Push to make pulses staple of choice

Grain Central, October 24, 2016

A MULTI-MILLION dollar project spanning government, the private sector and universities has been launched as part of an Australian Research Council (ARC) program with the ambitious aims of bolstering legumes as global food demand increases in an environment of climate change and scarce natural resources.

Five-year ARC project to bolster legume production to meet global food demand.

Five-year ARC project to bolster legume production to meet global food demand.

The five-year ARC Industrial Transformation Research Hub – Legumes for Sustainable Agriculture, in partnership with the Grains Research & Development Corporation (GRDC), worth $14.5m in cash and kind, will position Australia to take advantage of a significant and growing market for these future crops.

University of Sydney deputy vice-chancellor (research), Professor Duncan Ivison, said the hub, based at the Camden campus, would help provide a coordinated approach to position legumes as the coming generation’s staples of choice.

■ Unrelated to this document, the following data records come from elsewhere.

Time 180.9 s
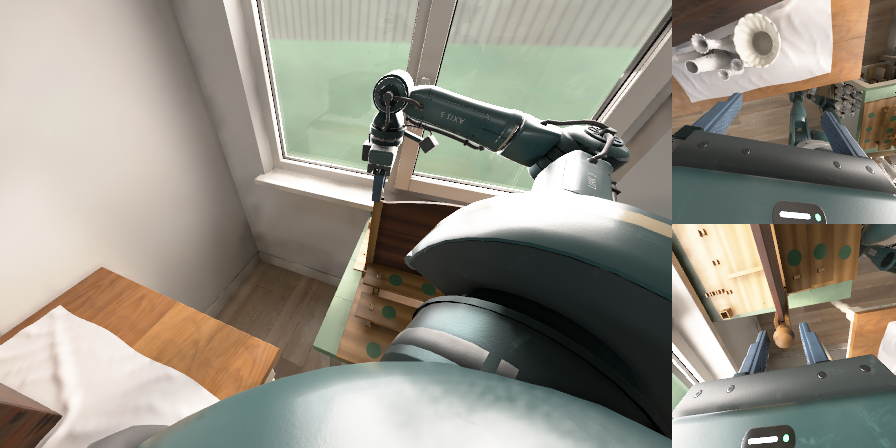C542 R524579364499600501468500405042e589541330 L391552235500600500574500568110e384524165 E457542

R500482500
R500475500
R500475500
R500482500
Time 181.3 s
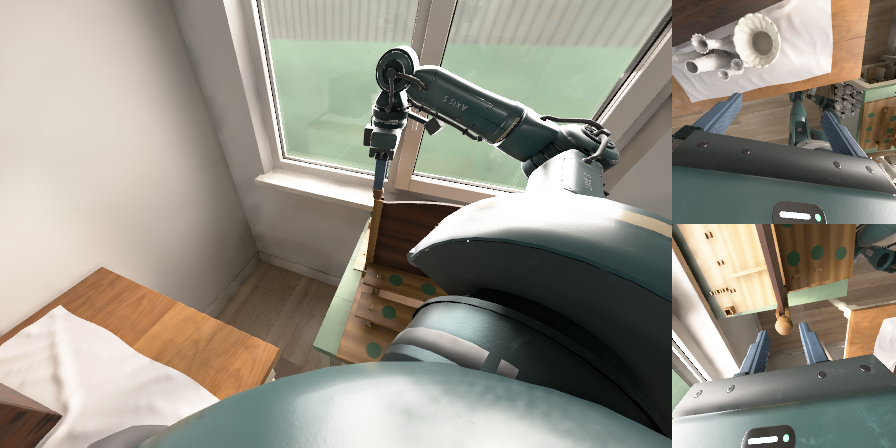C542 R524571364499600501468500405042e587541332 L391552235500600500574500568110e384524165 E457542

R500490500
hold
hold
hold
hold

“We hope that by drawing together the best researchers with leading industry experts, we will play a vital role in addressing complex food security, health and environmental issues, both here and abroad,” Professor Ivison said.

The hub will focus on innovative approaches to enhance drought-heat, salinity and flooding tolerance and to improve below-ground traits that are naturally linked to nitrogen acquisition for better plant growth.

It will include 13 chief investigators from state government agriculture research departments and universities including the University of Sydney’s Centre for Carbon, Water and Food, the Plant Breeding Institute, as well as the University of Western Australia, University of Adelaide, Australian National University and Flinders University – and create 12 postdoctoral roles.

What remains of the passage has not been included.